A big improvement in the Farmer's carry station will not be as impactful as a small improvement in the wall ball station for instance.
Just click on a station to see how easy it will be to improve and how important it is to focus on it during training.
For this athlete we identified a possible improvement of
04:12.
Check the detail of the improvement plan below.
Based on 145 athletes with similar finish time in Hyrox Pro Women
A word from RoxCoach - Your AI Powered Trainer
Overall Performance
Sarah Oreilly delivered a commendable performance at the 2024 Brisbane Hyrox race, securing an overall rank of 64 out of 212 athletes, placing her in the top 30%. Notably, she ranked 18th in her age group (30-34), which is the top 26% among her peers. Her overall time was 01:34:47, and she distinguished herself with a total running time of 00:43:45, which is 01:37 faster than the average. This indicates she has a strong running profile, although there may be room for improvement in certain strength segments. Her initial pacing was aggressive, as seen in the first running segment, where she was significantly faster than average, suggesting a potential need for better energy management throughout the race.
Segments to Improve
Burpees Broad Jump: This was the most challenging segment for Sarah, taking 02:04 longer than the average. To improve, focus on explosive strength and endurance. Exercises: burpee variations, plyometric drills, and core strengthening exercises. Form correction should include focusing on maintaining a steady rhythm and efficient movement during the jumps.
Sandbag Lunges: This segment was 01:06 slower than average. Improving leg strength and balance will be crucial. Exercises: weighted lunges, Bulgarian split squats, and stability drills. Ensuring proper form, such as keeping the knee aligned with the ankle, will help in efficient energy use.
Wall Balls: Sarah took 00:25 longer than average.
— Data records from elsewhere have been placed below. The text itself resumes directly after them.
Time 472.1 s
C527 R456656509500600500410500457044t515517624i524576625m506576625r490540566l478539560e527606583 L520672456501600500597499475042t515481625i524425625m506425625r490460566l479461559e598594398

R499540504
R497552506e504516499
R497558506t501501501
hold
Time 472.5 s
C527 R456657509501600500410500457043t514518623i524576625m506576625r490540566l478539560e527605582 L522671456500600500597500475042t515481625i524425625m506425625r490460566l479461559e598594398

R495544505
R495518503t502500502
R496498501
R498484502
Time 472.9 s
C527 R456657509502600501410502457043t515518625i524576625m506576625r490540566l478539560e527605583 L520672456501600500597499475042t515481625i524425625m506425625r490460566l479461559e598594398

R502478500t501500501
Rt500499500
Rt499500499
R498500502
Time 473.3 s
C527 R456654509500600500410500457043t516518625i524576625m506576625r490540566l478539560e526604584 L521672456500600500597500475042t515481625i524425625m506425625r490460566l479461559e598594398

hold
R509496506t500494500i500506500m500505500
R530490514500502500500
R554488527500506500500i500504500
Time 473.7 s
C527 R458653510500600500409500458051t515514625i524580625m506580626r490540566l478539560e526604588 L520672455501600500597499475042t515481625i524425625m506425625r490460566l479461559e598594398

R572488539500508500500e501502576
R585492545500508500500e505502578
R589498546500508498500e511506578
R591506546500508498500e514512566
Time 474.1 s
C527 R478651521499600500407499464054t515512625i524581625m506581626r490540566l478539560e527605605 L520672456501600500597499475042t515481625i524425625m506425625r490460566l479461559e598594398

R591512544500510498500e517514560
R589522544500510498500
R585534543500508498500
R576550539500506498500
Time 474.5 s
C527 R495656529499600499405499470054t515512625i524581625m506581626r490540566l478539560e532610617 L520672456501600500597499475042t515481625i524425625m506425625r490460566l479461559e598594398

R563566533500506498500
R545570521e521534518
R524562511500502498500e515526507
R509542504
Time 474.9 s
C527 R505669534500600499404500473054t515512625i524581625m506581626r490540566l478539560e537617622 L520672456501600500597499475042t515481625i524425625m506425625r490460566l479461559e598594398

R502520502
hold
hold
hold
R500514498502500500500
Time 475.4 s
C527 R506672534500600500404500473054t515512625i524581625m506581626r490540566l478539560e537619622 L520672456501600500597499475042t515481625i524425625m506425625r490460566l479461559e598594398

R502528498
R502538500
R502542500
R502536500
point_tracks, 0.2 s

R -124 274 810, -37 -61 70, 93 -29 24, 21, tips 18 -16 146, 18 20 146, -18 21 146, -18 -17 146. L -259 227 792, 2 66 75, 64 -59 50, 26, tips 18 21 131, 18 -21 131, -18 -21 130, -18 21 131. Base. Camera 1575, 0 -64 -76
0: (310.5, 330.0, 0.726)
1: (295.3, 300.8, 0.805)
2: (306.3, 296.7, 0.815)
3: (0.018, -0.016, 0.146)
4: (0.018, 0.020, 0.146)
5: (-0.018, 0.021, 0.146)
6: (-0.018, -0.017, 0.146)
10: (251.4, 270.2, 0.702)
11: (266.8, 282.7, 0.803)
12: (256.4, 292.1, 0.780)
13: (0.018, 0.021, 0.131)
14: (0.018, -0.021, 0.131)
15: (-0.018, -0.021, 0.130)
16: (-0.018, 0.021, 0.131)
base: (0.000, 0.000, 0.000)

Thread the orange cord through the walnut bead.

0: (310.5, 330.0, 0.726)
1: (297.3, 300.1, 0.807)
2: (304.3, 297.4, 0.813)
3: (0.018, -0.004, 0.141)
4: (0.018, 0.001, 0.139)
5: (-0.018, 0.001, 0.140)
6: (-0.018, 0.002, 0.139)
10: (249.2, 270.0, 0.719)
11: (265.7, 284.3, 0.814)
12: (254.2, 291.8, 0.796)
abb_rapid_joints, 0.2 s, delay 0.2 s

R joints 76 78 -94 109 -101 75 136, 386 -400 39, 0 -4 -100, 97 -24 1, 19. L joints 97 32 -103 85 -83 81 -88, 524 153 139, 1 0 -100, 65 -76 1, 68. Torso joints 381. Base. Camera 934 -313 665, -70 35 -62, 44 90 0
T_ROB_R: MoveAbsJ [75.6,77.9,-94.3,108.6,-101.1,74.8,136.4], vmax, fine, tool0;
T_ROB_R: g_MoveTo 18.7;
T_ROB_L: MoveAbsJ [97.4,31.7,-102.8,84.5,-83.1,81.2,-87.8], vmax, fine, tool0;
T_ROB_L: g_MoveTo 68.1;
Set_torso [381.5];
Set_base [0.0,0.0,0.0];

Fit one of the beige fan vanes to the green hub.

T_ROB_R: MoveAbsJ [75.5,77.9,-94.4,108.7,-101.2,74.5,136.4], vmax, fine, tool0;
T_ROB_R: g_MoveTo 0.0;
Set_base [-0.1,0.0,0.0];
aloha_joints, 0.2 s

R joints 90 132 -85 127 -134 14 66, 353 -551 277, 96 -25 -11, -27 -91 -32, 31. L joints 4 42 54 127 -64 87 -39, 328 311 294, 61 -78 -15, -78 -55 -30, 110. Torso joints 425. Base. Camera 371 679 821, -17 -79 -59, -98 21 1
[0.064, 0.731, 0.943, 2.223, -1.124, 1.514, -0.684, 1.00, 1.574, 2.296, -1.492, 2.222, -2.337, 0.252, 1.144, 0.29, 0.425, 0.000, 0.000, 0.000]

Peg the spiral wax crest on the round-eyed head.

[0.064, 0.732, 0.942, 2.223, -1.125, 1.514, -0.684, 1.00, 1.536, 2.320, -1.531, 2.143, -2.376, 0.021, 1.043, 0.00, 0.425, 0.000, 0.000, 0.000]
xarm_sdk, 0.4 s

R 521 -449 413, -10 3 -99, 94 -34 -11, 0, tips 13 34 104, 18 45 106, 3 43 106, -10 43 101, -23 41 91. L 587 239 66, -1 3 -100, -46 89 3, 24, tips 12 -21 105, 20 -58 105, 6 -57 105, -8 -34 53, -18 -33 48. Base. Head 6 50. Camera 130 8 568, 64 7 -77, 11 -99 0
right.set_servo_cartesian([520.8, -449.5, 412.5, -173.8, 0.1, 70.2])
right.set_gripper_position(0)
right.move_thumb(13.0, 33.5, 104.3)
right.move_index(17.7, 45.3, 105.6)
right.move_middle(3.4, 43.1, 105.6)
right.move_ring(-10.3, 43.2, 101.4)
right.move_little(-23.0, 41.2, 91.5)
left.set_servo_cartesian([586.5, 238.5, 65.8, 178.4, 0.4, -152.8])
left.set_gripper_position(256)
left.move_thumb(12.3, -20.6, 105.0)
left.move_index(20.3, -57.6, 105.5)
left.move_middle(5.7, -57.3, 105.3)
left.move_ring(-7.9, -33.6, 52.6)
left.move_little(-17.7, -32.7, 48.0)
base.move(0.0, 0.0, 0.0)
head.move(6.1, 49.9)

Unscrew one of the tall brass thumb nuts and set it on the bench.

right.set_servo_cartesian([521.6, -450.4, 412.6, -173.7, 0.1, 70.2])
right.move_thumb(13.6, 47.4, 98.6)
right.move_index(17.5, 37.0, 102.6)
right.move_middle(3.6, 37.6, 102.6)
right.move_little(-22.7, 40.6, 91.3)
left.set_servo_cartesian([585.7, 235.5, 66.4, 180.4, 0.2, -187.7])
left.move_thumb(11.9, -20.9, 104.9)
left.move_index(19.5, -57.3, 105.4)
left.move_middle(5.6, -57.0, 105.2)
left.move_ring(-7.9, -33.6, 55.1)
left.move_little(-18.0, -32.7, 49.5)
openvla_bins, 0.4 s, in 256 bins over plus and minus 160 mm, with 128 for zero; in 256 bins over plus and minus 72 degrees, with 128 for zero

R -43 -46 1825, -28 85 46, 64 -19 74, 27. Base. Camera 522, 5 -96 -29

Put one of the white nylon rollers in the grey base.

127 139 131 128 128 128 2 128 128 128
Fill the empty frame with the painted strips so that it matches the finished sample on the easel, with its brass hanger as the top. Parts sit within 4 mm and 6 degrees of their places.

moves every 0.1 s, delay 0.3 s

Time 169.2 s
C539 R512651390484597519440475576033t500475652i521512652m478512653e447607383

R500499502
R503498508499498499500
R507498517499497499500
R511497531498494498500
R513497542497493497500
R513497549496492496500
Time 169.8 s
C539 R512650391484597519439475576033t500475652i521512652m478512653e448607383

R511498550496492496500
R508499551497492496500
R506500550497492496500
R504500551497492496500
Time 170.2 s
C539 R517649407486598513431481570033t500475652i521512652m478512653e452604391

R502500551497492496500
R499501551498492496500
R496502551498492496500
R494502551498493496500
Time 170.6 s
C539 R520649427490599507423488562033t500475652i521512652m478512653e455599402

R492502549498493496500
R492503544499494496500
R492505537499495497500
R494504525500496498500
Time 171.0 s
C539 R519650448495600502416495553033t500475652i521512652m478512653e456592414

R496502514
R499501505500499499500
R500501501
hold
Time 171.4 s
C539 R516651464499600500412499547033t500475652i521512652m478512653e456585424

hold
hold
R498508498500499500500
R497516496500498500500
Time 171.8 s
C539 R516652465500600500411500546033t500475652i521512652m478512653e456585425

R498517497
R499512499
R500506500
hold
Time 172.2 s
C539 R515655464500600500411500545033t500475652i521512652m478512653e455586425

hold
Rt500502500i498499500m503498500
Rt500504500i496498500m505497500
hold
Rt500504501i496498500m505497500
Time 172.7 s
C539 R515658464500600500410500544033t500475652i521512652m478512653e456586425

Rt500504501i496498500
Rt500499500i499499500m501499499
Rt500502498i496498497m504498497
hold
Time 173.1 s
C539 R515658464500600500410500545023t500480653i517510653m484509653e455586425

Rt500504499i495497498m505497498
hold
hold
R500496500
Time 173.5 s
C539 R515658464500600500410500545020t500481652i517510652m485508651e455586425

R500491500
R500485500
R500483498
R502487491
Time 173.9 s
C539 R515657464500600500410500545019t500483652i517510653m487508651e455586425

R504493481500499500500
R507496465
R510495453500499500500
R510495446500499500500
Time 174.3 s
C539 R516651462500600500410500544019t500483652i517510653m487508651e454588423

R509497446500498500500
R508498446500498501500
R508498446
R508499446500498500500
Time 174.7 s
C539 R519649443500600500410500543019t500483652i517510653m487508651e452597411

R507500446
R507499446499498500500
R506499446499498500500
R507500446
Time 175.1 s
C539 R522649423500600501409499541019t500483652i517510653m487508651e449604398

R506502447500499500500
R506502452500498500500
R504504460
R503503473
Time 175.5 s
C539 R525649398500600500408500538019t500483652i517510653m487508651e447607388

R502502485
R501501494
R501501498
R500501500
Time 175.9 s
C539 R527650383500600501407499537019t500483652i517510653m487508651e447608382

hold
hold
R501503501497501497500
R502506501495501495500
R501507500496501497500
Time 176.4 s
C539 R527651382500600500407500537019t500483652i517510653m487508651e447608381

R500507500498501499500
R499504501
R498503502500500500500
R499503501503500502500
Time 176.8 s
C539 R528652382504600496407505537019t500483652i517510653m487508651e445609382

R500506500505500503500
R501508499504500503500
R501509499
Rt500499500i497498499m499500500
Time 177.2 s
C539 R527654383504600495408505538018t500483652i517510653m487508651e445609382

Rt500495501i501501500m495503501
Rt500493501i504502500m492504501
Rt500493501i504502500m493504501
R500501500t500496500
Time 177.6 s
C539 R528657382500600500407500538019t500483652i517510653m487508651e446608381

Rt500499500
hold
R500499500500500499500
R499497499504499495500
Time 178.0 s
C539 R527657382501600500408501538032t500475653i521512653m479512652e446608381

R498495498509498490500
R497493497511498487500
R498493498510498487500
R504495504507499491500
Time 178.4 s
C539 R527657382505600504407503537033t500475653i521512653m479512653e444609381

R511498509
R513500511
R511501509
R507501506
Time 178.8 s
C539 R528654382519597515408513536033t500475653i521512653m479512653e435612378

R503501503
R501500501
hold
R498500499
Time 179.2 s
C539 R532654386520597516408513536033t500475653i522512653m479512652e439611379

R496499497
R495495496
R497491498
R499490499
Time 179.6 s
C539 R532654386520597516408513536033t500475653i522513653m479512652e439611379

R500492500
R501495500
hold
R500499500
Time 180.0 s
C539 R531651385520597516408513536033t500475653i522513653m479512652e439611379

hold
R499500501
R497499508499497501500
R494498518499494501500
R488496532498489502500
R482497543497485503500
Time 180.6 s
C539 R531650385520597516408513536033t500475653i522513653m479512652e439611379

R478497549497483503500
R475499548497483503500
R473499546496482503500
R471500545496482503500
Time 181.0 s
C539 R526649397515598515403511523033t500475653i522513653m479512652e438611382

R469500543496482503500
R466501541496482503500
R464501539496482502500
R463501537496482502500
Enhance shoulder endurance and coordination. Exercises: wall ball drills, shoulder press, and high-rep squats. Focus on maintaining a steady pace and using leg drive to assist the throw.
Roxzone: Sarah's time here was 00:07 slower than average, indicating room for quicker transitions. Training: practice quick transitions between exercises, improve cardiovascular endurance, and reduce rest time.
Farmers Carry: This segment was 00:17 slower than average. Strengthen grip and core stability. Exercises: farmers walks with increasing weights, grip strengthening exercises, and core strengthening routines. Maintain a steady pace and focus on controlled breathing.
Race Strategies
Energy Management: Given the fast start, Sarah should aim to pace herself more evenly to conserve energy for later segments. Implementing a slight reduction in initial speed could enhance endurance.
Transition Efficiency: Focus on reducing time in the Roxzone by practicing quick transitions between exercises and minimizing rest periods.
Compromised Running Scenarios: Practice running immediately after strength exercises to simulate race conditions. This will help adapt the body to running with fatigue, improving overall race performance.